Derek Schiller President & CEO, Atlanta Braves | Atlanta Braves Website
Derek Schiller President & CEO, Atlanta Braves | Atlanta Braves Website
ATLANTA -- Max Fried has earned the right to be pushed a little longer than the average pitcher. But after the Braves' veteran labored through the first five innings of an 8-6 loss to the Phillies on Friday night at Truist Park, there was reason to question why he was allowed to face Phillies shortstop Trea Turner a fourth time.
“Max has never been one of those guys that I’m worried about [facing a lineup] the third time through,” Braves manager Brian Snitker said. “He always has a way of making pitches. When it doesn’t work … ”
Turner’s two-run homer in the sixth inning sailed a little farther than the one he hit against Fried in the fourth inning. More importantly, it was the crushing blow in a series opener that only added to the frustration the Braves have felt as they have attempted to at least stay within striking distance of the Phillies in the National League East.
“The season isn’t over,” Braves third baseman Austin Riley said. “You can’t feel sorry for yourself. You’ve got to continue to go out there and put your best foot forward.”
Instead of creating some much-needed momentum, the Braves fell 10 games behind the front-running Phillies. Atlanta's bid to win a seventh straight division title has become more unlikely as it has lost 26 of 47 games going back to May 15. Philadelphia has won 28 of 45 within that same span.
Fried took the mound looking to get this weekend started in auspicious fashion. But he surrendered 10 hits through the first four innings. Even with a perfect fifth, he entered the sixth having thrown 88 pitches.
Letting Fried begin the sixth made sense. He started with a flyout vs. Cristian Pache and then had a lefty vs. lefty matchup against Bryson Stott. But keeping Fried in the game following an eight-pitch walk to Stott was questionable. He had thrown 97 pitches when Turner strolled toward the plate.
Braves bullpen coach Erick Abreu is serving as pitching coach while Rick Kranitz deals with a family matter. It looked like Abreu wanted to talk to Fried, but he stopped and quickly went back down the dugout stairs.
“He was on the phone [with the bullpen],” Snitker said. “By the time he was ready to go out there, it was too late.”
Turner responded by drilling an 0-1 slider deep into left-field seats. The 459-foot home run gave Philadelphia a 5-2 lead and further tarnished Fried’s line. The Braves starter allowed five runs on 11 hits and one walk over six innings.
Fried had never previously allowed the same hitter to homer twice in one game. In fact, J.T. Realmuto (2019), Scott Kingery (2019), Bryce Harper (2019), Adam Duvall (2021), Mark Canha (2022) and Wilmer Flores (2023) had been among only players hitting two homers in any season against Fried.

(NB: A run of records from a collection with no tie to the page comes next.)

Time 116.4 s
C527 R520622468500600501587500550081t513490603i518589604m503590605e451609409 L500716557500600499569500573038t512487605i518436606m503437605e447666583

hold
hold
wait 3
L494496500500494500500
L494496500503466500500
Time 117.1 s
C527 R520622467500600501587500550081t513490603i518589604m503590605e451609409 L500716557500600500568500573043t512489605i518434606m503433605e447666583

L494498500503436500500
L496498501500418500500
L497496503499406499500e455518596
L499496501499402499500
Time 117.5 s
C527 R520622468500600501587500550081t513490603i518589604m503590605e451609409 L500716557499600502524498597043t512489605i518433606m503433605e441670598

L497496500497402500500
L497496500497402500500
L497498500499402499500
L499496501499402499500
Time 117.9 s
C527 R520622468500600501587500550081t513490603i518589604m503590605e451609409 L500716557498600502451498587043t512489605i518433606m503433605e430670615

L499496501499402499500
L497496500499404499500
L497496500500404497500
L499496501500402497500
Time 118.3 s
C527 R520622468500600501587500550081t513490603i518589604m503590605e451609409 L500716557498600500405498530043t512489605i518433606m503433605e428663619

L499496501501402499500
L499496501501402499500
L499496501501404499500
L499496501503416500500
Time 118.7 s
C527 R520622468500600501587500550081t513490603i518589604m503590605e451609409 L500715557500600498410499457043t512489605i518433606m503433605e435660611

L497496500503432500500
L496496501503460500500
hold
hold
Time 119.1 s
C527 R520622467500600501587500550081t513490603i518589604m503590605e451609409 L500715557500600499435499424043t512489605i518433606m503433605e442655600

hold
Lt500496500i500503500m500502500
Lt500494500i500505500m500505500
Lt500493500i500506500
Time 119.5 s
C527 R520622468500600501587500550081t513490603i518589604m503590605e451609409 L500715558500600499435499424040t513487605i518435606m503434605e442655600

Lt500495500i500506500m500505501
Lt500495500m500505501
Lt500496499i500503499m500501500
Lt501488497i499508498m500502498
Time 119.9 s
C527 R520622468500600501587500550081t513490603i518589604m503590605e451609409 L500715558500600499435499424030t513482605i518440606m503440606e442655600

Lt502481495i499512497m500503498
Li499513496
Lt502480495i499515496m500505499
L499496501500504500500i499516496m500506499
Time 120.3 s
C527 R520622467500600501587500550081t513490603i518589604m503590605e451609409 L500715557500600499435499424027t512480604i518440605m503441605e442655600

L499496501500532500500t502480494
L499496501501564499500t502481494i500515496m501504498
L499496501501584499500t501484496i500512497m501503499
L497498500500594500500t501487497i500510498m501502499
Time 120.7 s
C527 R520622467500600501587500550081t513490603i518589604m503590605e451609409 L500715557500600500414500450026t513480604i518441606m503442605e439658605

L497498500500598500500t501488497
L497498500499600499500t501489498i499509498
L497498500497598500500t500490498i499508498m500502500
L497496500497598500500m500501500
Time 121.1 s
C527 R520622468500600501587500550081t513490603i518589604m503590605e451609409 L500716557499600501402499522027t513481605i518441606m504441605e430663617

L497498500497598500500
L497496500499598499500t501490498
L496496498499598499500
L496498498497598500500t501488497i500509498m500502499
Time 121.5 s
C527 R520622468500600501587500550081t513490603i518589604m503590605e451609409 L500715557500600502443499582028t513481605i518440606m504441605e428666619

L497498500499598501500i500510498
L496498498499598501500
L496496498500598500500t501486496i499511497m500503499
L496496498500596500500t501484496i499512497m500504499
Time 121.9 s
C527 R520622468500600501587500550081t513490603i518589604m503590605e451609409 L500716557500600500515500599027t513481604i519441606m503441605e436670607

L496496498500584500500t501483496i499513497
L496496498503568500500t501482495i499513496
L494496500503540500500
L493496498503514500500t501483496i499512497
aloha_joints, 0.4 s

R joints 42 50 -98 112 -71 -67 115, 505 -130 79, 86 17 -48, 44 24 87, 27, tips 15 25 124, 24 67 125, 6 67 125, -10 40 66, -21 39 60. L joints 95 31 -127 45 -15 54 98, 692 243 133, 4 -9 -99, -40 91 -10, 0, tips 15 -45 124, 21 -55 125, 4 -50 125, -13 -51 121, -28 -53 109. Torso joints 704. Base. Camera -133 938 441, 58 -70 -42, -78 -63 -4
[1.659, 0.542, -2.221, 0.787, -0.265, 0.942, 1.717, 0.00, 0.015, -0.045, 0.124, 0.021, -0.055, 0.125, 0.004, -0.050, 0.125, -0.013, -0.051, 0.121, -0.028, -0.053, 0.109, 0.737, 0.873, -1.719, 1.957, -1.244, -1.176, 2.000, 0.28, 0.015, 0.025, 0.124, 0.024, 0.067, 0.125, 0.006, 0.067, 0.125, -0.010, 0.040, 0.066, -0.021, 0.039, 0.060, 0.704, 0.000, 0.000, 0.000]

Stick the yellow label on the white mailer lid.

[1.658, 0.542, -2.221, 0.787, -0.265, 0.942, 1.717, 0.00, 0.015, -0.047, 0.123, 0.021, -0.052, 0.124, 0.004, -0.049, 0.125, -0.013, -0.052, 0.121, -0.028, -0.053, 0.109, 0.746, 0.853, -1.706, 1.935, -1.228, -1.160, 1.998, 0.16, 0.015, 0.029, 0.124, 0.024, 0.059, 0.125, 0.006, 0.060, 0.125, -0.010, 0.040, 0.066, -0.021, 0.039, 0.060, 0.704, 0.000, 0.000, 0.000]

“I just left two really bad pitches over middle of plate,” Fried said. “It was as simple as that.”
Fried recorded just two outs before being pulled from his first start of season in Philadelphia earlier this year, allowing seven earned runs in 4⅓ innings against D-backs following week but entered Friday with a solid ERA of 2.08 across his last fourteen starts since then.
Unfortunately, this outing might have cost him shot at earning All-Star selection this year.
Riley’s two-run shot against Aaron Nola during fourth inning marked his eleventh homer this season & eighth within span dating back June fourteenth while Marcell Ozuna ended twelve-game homerless drought via three-run shot during eighth inning marking twenty-second homer overall yet wasn't enough erase damage caused by Philadelphia’s mistake-aided three-run seventh inning where Jesse Chavez failed cover first base timely assuming Matt Olson would field cleanly followed heel getting caught grass attempting throw Johan Rojas dribbler scoring Merrifield from second base reaching second himself then scoring again stealing third due Riley's handling error making ugly couple months uglier for Braves overall.